The off-season, and especially the cold darkness of a Northern Hemisphere winter, can be a trying time for people who get excited about new this and prototype that. Very few new product releases are worth writing about this time of the year, and there are no EWS events or World Cups where racers are employing one-off bikes and gear. Sure, you might not think new tech is all that interesting, but you'd be in the minority - World Cup tech coverage consistently pulls more views that the actual racing content, which goes to prove that there are a lot of dorks (my hand is up) out there.
Thankfully, there are some crumbs to pick up on social media channels during the winter, mainly Instagram. Have a look below at what Greg Minnaar has been posting on his personal Instagram account
, as well as Syndicate mechanic Jason Marsh
Greg Minnaar is in the United States to do some testing with Fox and Santa Cruz, and they're being pretty scientific about it all. He's using a Freelap timing system, and there's a data acquisition kit strapped to the South African's yellow and black V10 (it's also being used on other V10s at the same session) that appears to be evaluating the 40 on the front of the bike. They wouldn't be doing this unless there was something new to test, of course, although Mark Jordan, Fox's Global Marketing Manager, declined to specify whether it was related to the 40's damper or spring system, so your guess is as good as mine.
Can you spot anything else interesting on Minnaar's V10? The bike's lower VPP link is certainly not production - it's not anodized, and it has a single travel setting compared to the standard bike's two travel options. This piece is far from new, however, with the Syndicate boys using it all last season to, I suspect, increase the bike's progression for when guys like Bryceland pass on actually using a jump's landing. Transitions are for mere earthlings, it seems.
All neat stuff, but there are more interesting things in the back of that shuttle truck than wired-up V10s...
Greg is also testing what appears to be a Hightower, although it's probably anything but off-the-shelf. The bike's front and rear triangles look stock, but that's likely where it ends as far as unmolested parts go. There's obviously a 40 on the front of the bike, with a 29'' wheel attached to it, and it has surely had its travel lowered from 200mm to 170mm or less. It also looks pretty badass with those black stanchion tubes, I have to admit.
While Minnaar's leg is blocking our view in the above photo, you can easily spot what looks to be a custom upper VPP link on the bike while it's in the back of the pickup truck. My guess, and that's all it is, is that the link ups Greg's Hightower from the stock 135mm of travel to at least 150mm, although it could be even more. I bet it also forgoes the ''High/Low'' geometry adjustment of the stock link while also compensating for the bike's increased travel. Who knows what else we can't see; offset shock bushing(s) and a headset that supplies increased reach or a slacker head angle wouldn't be out of line.

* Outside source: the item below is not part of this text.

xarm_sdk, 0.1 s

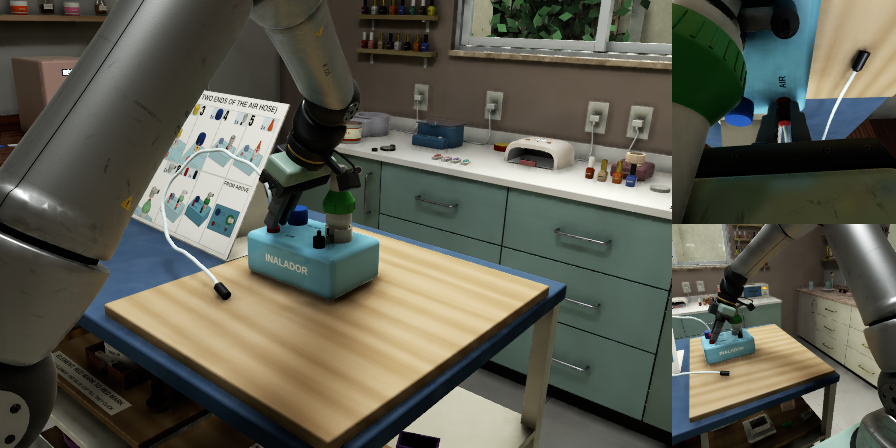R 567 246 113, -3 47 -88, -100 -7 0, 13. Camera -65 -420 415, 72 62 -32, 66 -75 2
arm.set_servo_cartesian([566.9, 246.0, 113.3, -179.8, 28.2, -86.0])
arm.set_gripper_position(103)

|Greg rode a Hightower at the last EWS race in Finale Ligure, Italy, and he was impressed with it, which brought up some what ifs. The guys are in California right now, so it's a good opportunity for us to throw some stuff at them for testing. We've done this with all of our bikes. - Don Palermini - North American Marketing Manager, Santa Cruz|
If true, all that would bring the modified Hightower into Bronson and Nomad territory, which seems off given that, well, Santa Cruz has the Bronson and Nomad. Ah, but both of those bikes roll on 27.5'' wheels, and Santa Cruz's biggest (stock) 29er is the 135mm-travel Hightower. But maybe not for much longer, it seems. Are we looking at the early testing days of a bike designed to compete with long-travel 29ers like Trek's 150mm Slash and Nukeproof's 150mm Mega 290? Or is Minnaar simply testing long-travel, big-wheeled bikes to have as an option for the 2017 race season? As PB member @Andy-FFM
suggested in the comment section, Minnaar may already be thinking of a down-sized race bike for the pedal-intensive 2017 World Champs tracks in Cairns, Australia, much like some racers used for the Pietermaritzburg course.